Plenerowa Droga krzyżowa odbywa się też na szlaku z Jurkowa na Mogielicę w Beskidzie Wyspowym, a także na ścieżkach Wolińskiego Parku Narodowego.
    Już po raz dziesiąty oddział Polskiego Towarzystwa Tatrzańskiego z Mielca oraz parafii Matki Bożej Nieustającej Pomocy w Jurkowie organizuje w Wielki Piątek 10 kwietnia 2009 r. Drogę krzyżową połączoną z wejściem na szczyt góry Mogielicy, leżącej w Beskidzie Wyspowym, na wysokości 1170 m n.p.m.
Pomysłodawcą tego nabożeństwa, przeżywanego na turystycznym szlaku, jest Jerzy Krakowski, prezes mieleckiego oddziału PTT, który wcześniej uczestniczył w podobnych wyprawach w Bieszczadach. Tam miłośnicy gór mają zwyczaj odprawiania w Wielki Piątek Drogi krzyżowej, wspinając się do krzyża na szczycie Tarnicy.
    Mogielica - najwyższy szczyt Beskidu Wyspowego. Wierzchołkowa część masywu Mogielicy jest nazywana przez miejscową ludność Kopą, ze względu na charakterystyczny kształt. Dawniej na szczycie Mogielicy stała drewniana wieża triangulacyjna, wznosząca się wysoko ponad koronami drzew. Była ona kapitalnym punktem widokowym (oczywiście tylko dla odpornych na ekspozycję, wspinaczka trzema długimi drewnianymi drabinami i pobyt na odkrytym tarasie wymagał pewnej odwagi). Niestety zbutwiała z czasem i w 1980 r. zawaliła się. Obecnie z wierzchołka nie ma prawie żadnych widoków, gdyż jest on całkowicie zalesiony. Kilkadziesiąt metrów na południowy-wschód od wierzchołka znajdują się ławeczki oraz niewielki, metalowy, pamiątkowy krzyż poświęcony Janowi Pawłowi II, który - zanim został papieżem - często tędy wędrował. Rozpościerają się stąd rozległe widoki na wschód (Beskid Wyspowy i Beskid Sądecki) i południe (Gorce, Tatry).
    Pątnicy wyruszą o 9 rano z kościoła w Jurkowie, aby po trzech godzinach wędrówki i rozważania kolejnych etapów Męki Pańskiej, osiągnąć wierzchołek Mogielicy, na którym obok krzyża rozważana jest XIII i XIV stacja Drogi krzyżowej. Po krótkim odpoczynku wszyscy wyruszą w drogę powrotną na przełęcz E.Rydza-Śmigłego, gdzie każdego roku czekają autokary.
    W 2008 r. 153 pątników maszerowało w Wielki Piątek na ten najwyższy szczyt Beskidu Wyspowego. Nie zabrakło wśród nich także członków sądeckiego PTT. Drogę krzyżową prowadził Krzysztof Kabat, prezes PTT w latach 1995-2001.

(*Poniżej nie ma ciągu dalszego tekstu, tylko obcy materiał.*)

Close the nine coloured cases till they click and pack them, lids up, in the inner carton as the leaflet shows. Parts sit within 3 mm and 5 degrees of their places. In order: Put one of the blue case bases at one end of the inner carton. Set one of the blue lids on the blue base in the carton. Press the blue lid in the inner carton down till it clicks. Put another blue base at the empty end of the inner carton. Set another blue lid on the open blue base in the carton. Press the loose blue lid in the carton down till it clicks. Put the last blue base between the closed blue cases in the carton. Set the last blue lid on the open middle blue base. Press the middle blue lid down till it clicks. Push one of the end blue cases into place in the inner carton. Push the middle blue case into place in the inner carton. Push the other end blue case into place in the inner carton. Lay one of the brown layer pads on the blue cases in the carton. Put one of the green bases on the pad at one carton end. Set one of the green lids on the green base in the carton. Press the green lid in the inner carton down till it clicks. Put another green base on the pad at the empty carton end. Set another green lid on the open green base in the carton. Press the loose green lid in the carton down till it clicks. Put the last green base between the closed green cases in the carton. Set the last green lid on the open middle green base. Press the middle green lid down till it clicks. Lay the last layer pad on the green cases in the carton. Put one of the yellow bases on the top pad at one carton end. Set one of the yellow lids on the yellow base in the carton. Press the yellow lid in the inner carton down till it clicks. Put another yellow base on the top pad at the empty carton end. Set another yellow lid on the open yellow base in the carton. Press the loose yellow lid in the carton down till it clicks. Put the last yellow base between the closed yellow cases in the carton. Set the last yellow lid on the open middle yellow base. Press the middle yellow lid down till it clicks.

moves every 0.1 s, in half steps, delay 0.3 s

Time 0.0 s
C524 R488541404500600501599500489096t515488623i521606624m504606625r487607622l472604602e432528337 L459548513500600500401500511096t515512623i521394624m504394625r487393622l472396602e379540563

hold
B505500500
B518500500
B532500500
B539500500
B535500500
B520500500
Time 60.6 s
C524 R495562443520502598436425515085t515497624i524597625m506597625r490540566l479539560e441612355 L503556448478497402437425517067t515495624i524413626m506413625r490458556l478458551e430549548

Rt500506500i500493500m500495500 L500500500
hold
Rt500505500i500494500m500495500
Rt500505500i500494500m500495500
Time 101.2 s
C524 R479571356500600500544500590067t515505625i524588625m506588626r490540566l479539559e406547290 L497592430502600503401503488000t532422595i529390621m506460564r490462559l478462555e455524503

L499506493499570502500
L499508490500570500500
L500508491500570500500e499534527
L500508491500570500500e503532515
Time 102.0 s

W tym roku sądecka pielgrzymka wielkopiątkowa wyrusza spod DKK w Nowym Sączu 10 kwietnia o godz. 7:45. Do sprostania trudom pątniczego szlaku potrzebna jest dobra kondycja, wygodne buty, ubiór dostosowany do górskich zmiennych warunków pogodowych oraz potrzeba ofiarowania swojego potu i cierpienia na przebłaganie za grzechy nasze.